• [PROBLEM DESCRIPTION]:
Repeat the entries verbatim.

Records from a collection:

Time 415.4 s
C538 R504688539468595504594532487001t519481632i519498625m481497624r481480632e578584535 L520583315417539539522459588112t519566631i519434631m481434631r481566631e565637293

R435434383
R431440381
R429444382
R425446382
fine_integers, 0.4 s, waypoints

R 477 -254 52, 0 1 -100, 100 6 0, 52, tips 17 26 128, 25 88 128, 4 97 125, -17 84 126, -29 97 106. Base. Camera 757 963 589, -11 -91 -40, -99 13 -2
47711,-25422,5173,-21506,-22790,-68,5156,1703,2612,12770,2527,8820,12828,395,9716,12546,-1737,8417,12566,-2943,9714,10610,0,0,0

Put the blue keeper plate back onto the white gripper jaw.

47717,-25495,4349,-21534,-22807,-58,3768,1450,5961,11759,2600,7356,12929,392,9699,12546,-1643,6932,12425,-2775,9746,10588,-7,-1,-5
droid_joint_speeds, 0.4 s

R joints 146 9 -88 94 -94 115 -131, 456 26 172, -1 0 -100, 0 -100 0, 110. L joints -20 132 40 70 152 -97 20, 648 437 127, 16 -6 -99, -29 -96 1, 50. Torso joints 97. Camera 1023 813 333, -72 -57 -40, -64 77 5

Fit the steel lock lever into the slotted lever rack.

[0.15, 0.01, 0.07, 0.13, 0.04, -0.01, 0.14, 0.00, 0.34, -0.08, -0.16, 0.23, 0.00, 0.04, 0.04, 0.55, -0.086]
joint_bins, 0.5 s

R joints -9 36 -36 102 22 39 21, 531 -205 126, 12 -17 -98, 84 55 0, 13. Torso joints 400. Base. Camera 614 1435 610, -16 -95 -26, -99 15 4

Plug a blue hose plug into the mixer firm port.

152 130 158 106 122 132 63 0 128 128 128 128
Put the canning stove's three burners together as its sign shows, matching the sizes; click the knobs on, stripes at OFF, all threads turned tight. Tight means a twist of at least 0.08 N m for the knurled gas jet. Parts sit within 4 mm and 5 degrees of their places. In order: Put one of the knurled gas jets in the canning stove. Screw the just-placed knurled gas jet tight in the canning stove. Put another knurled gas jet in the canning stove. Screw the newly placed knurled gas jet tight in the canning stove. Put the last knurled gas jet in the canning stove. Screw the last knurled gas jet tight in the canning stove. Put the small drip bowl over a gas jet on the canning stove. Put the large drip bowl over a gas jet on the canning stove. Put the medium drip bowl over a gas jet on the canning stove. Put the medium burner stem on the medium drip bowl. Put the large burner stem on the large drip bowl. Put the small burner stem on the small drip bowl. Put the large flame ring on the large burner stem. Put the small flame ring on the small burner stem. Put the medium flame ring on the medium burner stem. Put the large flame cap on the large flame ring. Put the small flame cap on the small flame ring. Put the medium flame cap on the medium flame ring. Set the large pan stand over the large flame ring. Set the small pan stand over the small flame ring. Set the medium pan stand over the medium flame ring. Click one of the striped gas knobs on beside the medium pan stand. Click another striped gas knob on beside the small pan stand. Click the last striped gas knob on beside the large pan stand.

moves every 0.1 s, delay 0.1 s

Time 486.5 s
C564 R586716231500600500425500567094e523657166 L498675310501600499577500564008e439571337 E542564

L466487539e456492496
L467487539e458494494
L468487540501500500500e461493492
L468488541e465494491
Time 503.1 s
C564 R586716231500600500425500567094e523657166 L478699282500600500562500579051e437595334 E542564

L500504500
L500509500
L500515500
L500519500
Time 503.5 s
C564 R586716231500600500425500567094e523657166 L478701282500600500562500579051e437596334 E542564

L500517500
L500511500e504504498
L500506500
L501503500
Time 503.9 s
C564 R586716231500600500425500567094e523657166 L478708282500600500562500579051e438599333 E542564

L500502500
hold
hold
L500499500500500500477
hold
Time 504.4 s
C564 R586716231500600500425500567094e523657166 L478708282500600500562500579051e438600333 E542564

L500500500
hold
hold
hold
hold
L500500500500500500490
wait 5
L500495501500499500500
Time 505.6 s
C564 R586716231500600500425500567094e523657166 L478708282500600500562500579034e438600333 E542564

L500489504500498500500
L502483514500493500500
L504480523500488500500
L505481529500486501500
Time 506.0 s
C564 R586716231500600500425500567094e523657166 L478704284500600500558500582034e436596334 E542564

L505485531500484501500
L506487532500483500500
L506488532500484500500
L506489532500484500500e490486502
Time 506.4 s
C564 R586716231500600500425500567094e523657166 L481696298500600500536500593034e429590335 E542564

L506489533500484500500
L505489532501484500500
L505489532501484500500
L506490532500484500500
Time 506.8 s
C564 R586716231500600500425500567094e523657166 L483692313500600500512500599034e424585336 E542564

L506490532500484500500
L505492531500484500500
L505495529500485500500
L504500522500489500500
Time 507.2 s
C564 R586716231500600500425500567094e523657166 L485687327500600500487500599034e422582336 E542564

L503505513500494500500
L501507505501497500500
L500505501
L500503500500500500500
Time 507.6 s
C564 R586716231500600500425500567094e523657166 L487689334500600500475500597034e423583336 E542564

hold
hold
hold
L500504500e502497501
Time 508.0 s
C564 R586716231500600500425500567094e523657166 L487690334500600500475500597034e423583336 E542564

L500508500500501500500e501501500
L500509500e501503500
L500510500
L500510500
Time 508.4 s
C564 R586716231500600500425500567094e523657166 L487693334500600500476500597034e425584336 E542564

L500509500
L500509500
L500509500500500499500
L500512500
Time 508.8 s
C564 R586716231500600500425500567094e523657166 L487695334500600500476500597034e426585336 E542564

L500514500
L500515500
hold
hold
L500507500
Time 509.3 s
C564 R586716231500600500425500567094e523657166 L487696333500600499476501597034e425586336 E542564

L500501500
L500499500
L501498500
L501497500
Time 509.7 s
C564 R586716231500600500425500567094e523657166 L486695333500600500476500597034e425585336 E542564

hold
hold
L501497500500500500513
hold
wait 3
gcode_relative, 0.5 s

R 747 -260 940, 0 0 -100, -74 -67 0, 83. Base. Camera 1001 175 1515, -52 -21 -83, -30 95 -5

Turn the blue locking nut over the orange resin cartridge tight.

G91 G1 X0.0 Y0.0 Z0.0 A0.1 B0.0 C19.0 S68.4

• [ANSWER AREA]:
Time 415.4 s
C538 R504688539468595504594532487001t519481632i519498625m481497624r481480632e578584535 L520583315417539539522459588112t519566631i519434631m481434631r481566631e565637293

R435434383
R431440381
R429444382
R425446382
fine_integers, 0.4 s, waypoints

R 477 -254 52, 0 1 -100, 100 6 0, 52, tips 17 26 128, 25 88 128, 4 97 125, -17 84 126, -29 97 106. Base. Camera 757 963 589, -11 -91 -40, -99 13 -2
47711,-25422,5173,-21506,-22790,-68,5156,1703,2612,12770,2527,8820,12828,395,9716,12546,-1737,8417,12566,-2943,9714,10610,0,0,0

Put the blue keeper plate back onto the white gripper jaw.

47717,-25495,4349,-21534,-22807,-58,3768,1450,5961,11759,2600,7356,12929,392,9699,12546,-1643,6932,12425,-2775,9746,10588,-7,-1,-5
droid_joint_speeds, 0.4 s

R joints 146 9 -88 94 -94 115 -131, 456 26 172, -1 0 -100, 0 -100 0, 110. L joints -20 132 40 70 152 -97 20, 648 437 127, 16 -6 -99, -29 -96 1, 50. Torso joints 97. Camera 1023 813 333, -72 -57 -40, -64 77 5

Fit the steel lock lever into the slotted lever rack.

[0.15, 0.01, 0.07, 0.13, 0.04, -0.01, 0.14, 0.00, 0.34, -0.08, -0.16, 0.23, 0.00, 0.04, 0.04, 0.55, -0.086]
joint_bins, 0.5 s

R joints -9 36 -36 102 22 39 21, 531 -205 126, 12 -17 -98, 84 55 0, 13. Torso joints 400. Base. Camera 614 1435 610, -16 -95 -26, -99 15 4

Plug a blue hose plug into the mixer firm port.

152 130 158 106 122 132 63 0 128 128 128 128
Put the canning stove's three burners together as its sign shows, matching the sizes; click the knobs on, stripes at OFF, all threads turned tight. Tight means a twist of at least 0.08 N m for the knurled gas jet. Parts sit within 4 mm and 5 degrees of their places. In order: Put one of the knurled gas jets in the canning stove. Screw the just-placed knurled gas jet tight in the canning stove. Put another knurled gas jet in the canning stove. Screw the newly placed knurled gas jet tight in the canning stove. Put the last knurled gas jet in the canning stove. Screw the last knurled gas jet tight in the canning stove. Put the small drip bowl over a gas jet on the canning stove. Put the large drip bowl over a gas jet on the canning stove. Put the medium drip bowl over a gas jet on the canning stove. Put the medium burner stem on the medium drip bowl. Put the large burner stem on the large drip bowl. Put the small burner stem on the small drip bowl. Put the large flame ring on the large burner stem. Put the small flame ring on the small burner stem. Put the medium flame ring on the medium burner stem. Put the large flame cap on the large flame ring. Put the small flame cap on the small flame ring. Put the medium flame cap on the medium flame ring. Set the large pan stand over the large flame ring. Set the small pan stand over the small flame ring. Set the medium pan stand over the medium flame ring. Click one of the striped gas knobs on beside the medium pan stand. Click another striped gas knob on beside the small pan stand. Click the last striped gas knob on beside the large pan stand.

moves every 0.1 s, delay 0.1 s

Time 486.5 s
C564 R586716231500600500425500567094e523657166 L498675310501600499577500564008e439571337 E542564

L466487539e456492496
L467487539e458494494
L468487540501500500500e461493492
L468488541e465494491
Time 503.1 s
C564 R586716231500600500425500567094e523657166 L478699282500600500562500579051e437595334 E542564

L500504500
L500509500
L500515500
L500519500
Time 503.5 s
C564 R586716231500600500425500567094e523657166 L478701282500600500562500579051e437596334 E542564

L500517500
L500511500e504504498
L500506500
L501503500
Time 503.9 s
C564 R586716231500600500425500567094e523657166 L478708282500600500562500579051e438599333 E542564

L500502500
hold
hold
L500499500500500500477
hold
Time 504.4 s
C564 R586716231500600500425500567094e523657166 L478708282500600500562500579051e438600333 E542564

L500500500
hold
hold
hold
hold
L500500500500500500490
wait 5
L500495501500499500500
Time 505.6 s
C564 R586716231500600500425500567094e523657166 L478708282500600500562500579034e438600333 E542564

L500489504500498500500
L502483514500493500500
L504480523500488500500
L505481529500486501500
Time 506.0 s
C564 R586716231500600500425500567094e523657166 L478704284500600500558500582034e436596334 E542564

L505485531500484501500
L506487532500483500500
L506488532500484500500
L506489532500484500500e490486502
Time 506.4 s
C564 R586716231500600500425500567094e523657166 L481696298500600500536500593034e429590335 E542564

L506489533500484500500
L505489532501484500500
L505489532501484500500
L506490532500484500500
Time 506.8 s
C564 R586716231500600500425500567094e523657166 L483692313500600500512500599034e424585336 E542564

L506490532500484500500
L505492531500484500500
L505495529500485500500
L504500522500489500500
Time 507.2 s
C564 R586716231500600500425500567094e523657166 L485687327500600500487500599034e422582336 E542564

L503505513500494500500
L501507505501497500500
L500505501
L500503500500500500500
Time 507.6 s
C564 R586716231500600500425500567094e523657166 L487689334500600500475500597034e423583336 E542564

hold
hold
hold
L500504500e502497501
Time 508.0 s
C564 R586716231500600500425500567094e523657166 L487690334500600500475500597034e423583336 E542564

L500508500500501500500e501501500
L500509500e501503500
L500510500
L500510500
Time 508.4 s
C564 R586716231500600500425500567094e523657166 L487693334500600500476500597034e425584336 E542564

L500509500
L500509500
L500509500500500499500
L500512500
Time 508.8 s
C564 R586716231500600500425500567094e523657166 L487695334500600500476500597034e426585336 E542564

L500514500
L500515500
hold
hold
L500507500
Time 509.3 s
C564 R586716231500600500425500567094e523657166 L487696333500600499476501597034e425586336 E542564

L500501500
L500499500
L501498500
L501497500
Time 509.7 s
C564 R586716231500600500425500567094e523657166 L486695333500600500476500597034e425585336 E542564

hold
hold
L501497500500500500513
hold
wait 3
gcode_relative, 0.5 s

R 747 -260 940, 0 0 -100, -74 -67 0, 83. Base. Camera 1001 175 1515, -52 -21 -83, -30 95 -5

Turn the blue locking nut over the orange resin cartridge tight.

G91 G1 X0.0 Y0.0 Z0.0 A0.1 B0.0 C19.0 S68.4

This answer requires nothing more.